Saturday, September 25, 2010

Honesty

My older brother once told me the more honest the Truth is the more it will hurt. So does that mean life should be sugar coated or that we shouldn't bother telling the e truth? I have sat and watched as you get hurt physically and emotionally. And yet i am still the bad guy? i offer my support and my help and yet i hurt you? I simply call it as i a see it and how it is and yet i am wrong? Or is it that the honest truth hurts to much? You call me up crying on the phone telling me you deserve to be loved and you do but yet the next day it is like nothing ever happened. And i am stuck staring at him wishing i could make a connection. NOT a mental one NO! I mean a connection between his jaw and my fist. But i wont. Why? Because i care about you.  But i guess caring isn't all its cracked up to be. Apparently caring is the wrong thing to do. It's like when your alarm goes off and all you do is ignore it and go back to sleep because you don't want to face the challenges of the next day. So i ask are you ever gonna answer the alarm? You love him i get that I'm not stupid. But there is a line between Love and plain insanity. He says he loves you but actions speak louder than words. What are his actions speaking to you? I don't even no why i bother writing this you prolly got down to the third or fourth line and just exited saying to yourself "That's fine and Dandy but he just doesn't understand". What is there to understand? You have been looking for someone to love you and you settle for him? Sure he says it but there is no feeling. Even when i sit with you guys he takes you for granted the way he talks to you the way he treats you. But who cares what i think right? I'm just me.
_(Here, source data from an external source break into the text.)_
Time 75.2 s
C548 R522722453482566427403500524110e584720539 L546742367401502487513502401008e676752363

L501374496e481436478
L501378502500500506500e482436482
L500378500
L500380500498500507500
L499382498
Silly little Michael who just doesn't understand. Or The guy who only has half the story. Well if that is the truth then why don't you give me the rundown and if you have and you still don't agree with what i say. Then i feel it is a matter of you just not wanting to come to terms with the Honest truth. But what does it matter what i say right? I am just silly little Michael who just doesn't understand. Or maybe just maybe you are the person who doesn't understand.